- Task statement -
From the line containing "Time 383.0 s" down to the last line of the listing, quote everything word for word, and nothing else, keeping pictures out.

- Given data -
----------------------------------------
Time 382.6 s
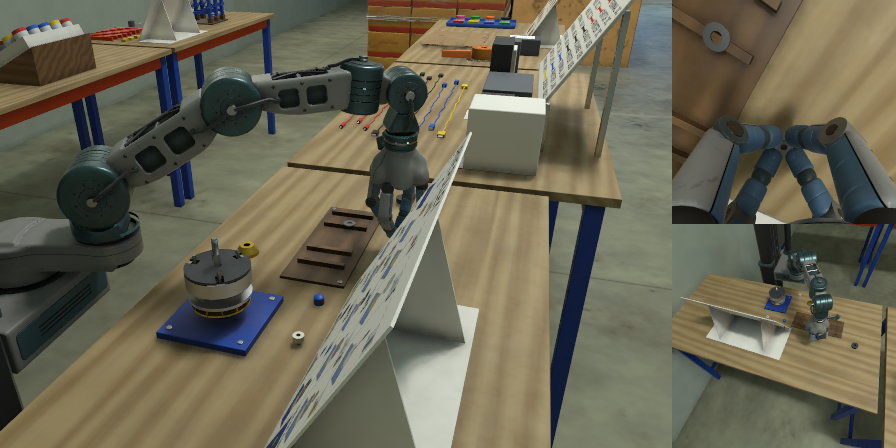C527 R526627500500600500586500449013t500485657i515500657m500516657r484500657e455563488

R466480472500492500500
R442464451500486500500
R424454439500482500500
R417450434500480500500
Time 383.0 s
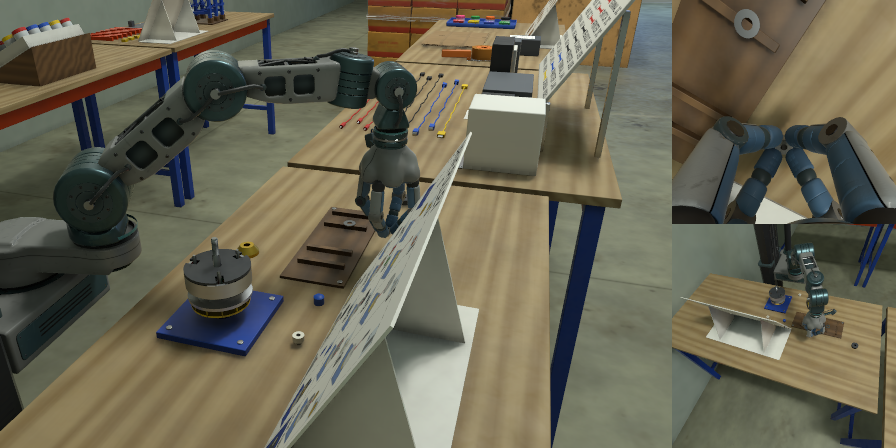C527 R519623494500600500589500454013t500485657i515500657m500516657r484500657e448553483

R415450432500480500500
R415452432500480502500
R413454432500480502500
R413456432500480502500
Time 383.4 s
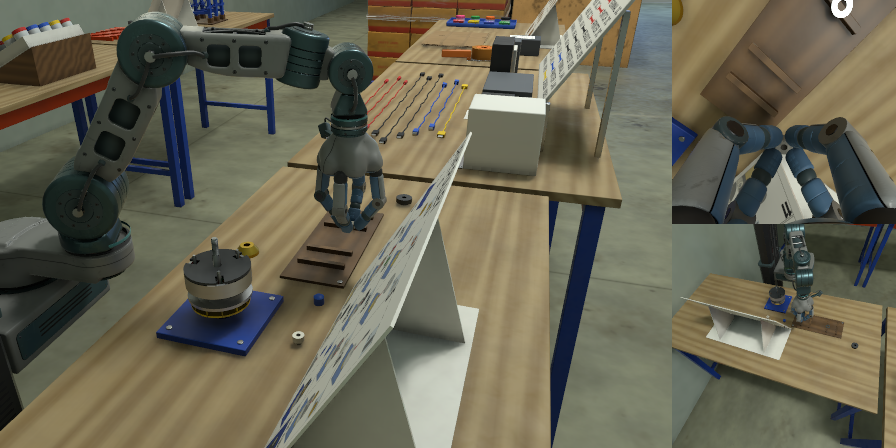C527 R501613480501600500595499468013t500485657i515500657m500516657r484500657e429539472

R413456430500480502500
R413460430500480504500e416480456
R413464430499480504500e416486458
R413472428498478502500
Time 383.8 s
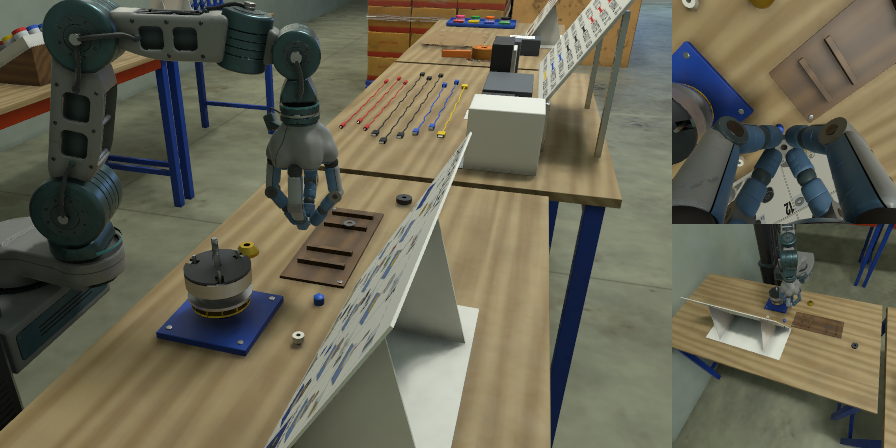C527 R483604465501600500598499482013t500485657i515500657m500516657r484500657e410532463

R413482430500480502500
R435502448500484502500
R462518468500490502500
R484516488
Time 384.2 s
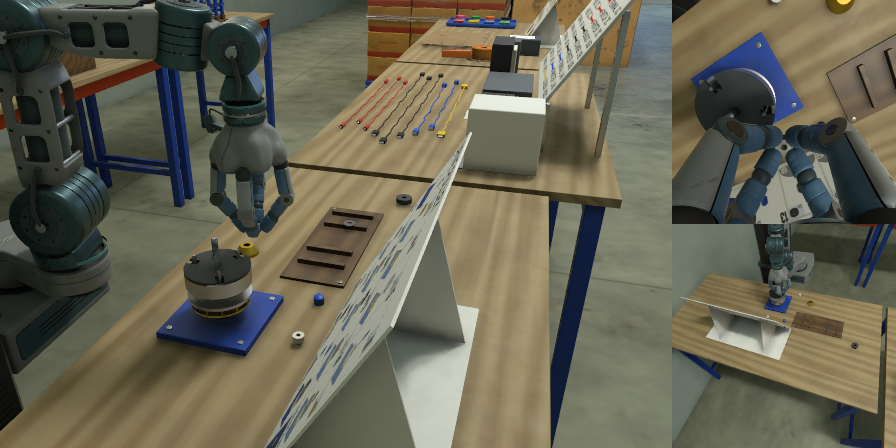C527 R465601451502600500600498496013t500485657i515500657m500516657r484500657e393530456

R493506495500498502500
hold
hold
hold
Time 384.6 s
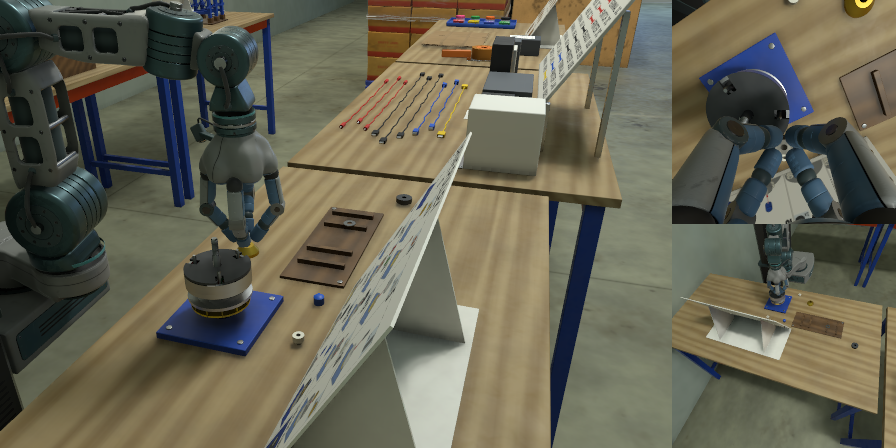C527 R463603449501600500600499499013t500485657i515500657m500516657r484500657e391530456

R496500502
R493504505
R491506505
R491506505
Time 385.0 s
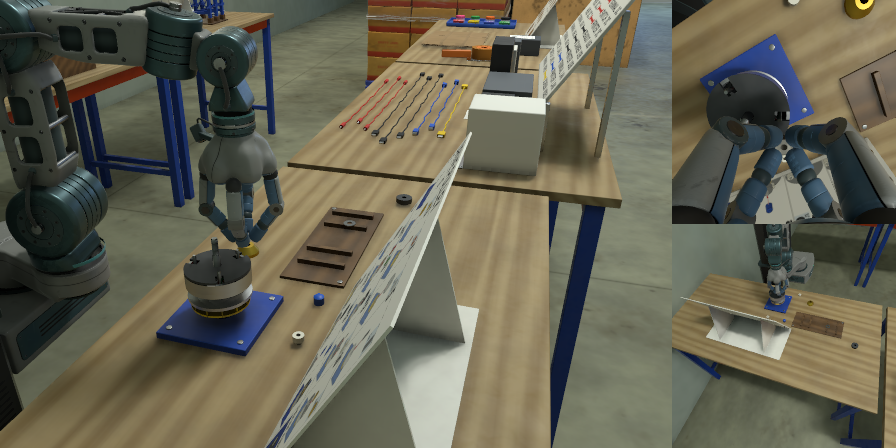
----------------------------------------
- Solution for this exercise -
Time 383.0 s
C527 R519623494500600500589500454013t500485657i515500657m500516657r484500657e448553483

R415450432500480500500
R415452432500480502500
R413454432500480502500
R413456432500480502500
Time 383.4 s
C527 R501613480501600500595499468013t500485657i515500657m500516657r484500657e429539472

R413456430500480502500
R413460430500480504500e416480456
R413464430499480504500e416486458
R413472428498478502500
Time 383.8 s
C527 R483604465501600500598499482013t500485657i515500657m500516657r484500657e410532463

R413482430500480502500
R435502448500484502500
R462518468500490502500
R484516488
Time 384.2 s
C527 R465601451502600500600498496013t500485657i515500657m500516657r484500657e393530456

R493506495500498502500
hold
hold
hold
Time 384.6 s
C527 R463603449501600500600499499013t500485657i515500657m500516657r484500657e391530456

R496500502
R493504505
R491506505
R491506505
Time 385.0 s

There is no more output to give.